Q2. Name and explain two criteria for judging which explanation is best. [4 marks]
- Cue. For example explanatory scope (accounts for more evidence) and simplicity (fewer assumptions, Ockham's razor).
Q3. Explain the "best of a bad lot" objection. [3 marks]
- Cue. The best explanation considered may still be false if the true one was never among the alternatives.
Exam-style practice questions
Practice questions written in the style of QCAA exam questions on this dot point, with worked answer explainers. The year tag is the paper they imitate, not the source.
QCAA 20226 marksExplain inference to the best explanation, and use at least two criteria to evaluate which of two competing explanations of a surprising observation is better.Show worked answer →
A 6 mark response gives the structure of IBE and applies criteria to rank rivals.
Structure. A surprising fact E is observed; hypothesis H would explain E; no rival explains E as well; therefore H is probably true. The inference runs backwards from evidence to its best cause (abduction).
Worked comparison. Observation: a patient has a fever, rash and recent travel. H1: a common viral infection. H2: a rare tropical disease.
Apply criteria. Explanatory scope: if H1 leaves the travel history and specific rash unexplained while H2 accounts for all three, H2 has wider scope. Simplicity (Ockham's razor): H1 posits a more common cause, so it is simpler. Coherence and testability would then be weighed (a confirmatory blood test).
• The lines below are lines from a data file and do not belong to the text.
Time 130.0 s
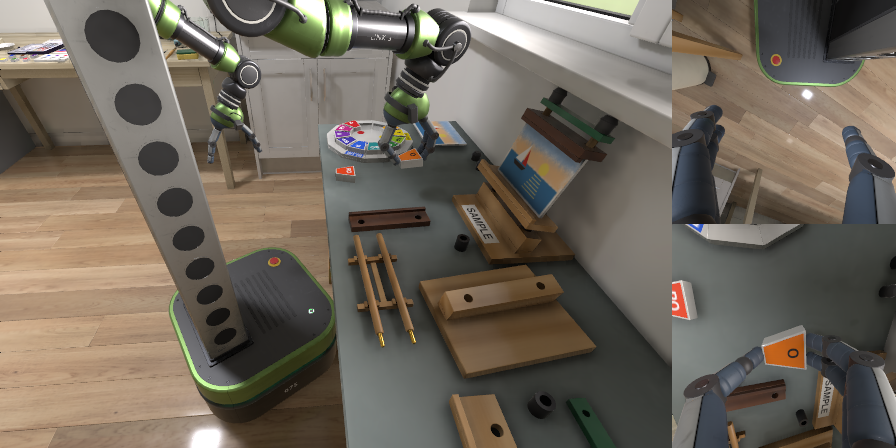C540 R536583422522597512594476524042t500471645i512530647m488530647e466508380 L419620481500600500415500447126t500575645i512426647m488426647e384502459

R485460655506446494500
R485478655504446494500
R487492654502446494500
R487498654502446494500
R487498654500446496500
The "best" explanation is the one that maximises scope and coherence at the least cost in assumptions.
Markers reward the IBE structure and the explicit use of at least two named criteria to rank the explanations.
QCAA 20234 marksExplain the "best of a bad lot" objection to inference to the best explanation and one implication it has for how we should use abduction.Show worked answer →
A 4 mark response states the objection and draws an implication.
Objection. IBE infers the best of the explanations we have actually considered, but if the true explanation was never among them, the "best" one selected may still be false. Calling it best ranks it only within a possibly poor field.
Implication. We should treat the conclusion of an abductive inference as provisional and actively widen the field of hypotheses considered, rather than treating "best so far" as "true". It also warns against premature confidence when only one or two explanations have been canvassed.
Markers reward an accurate statement of the objection and a sensible methodological implication.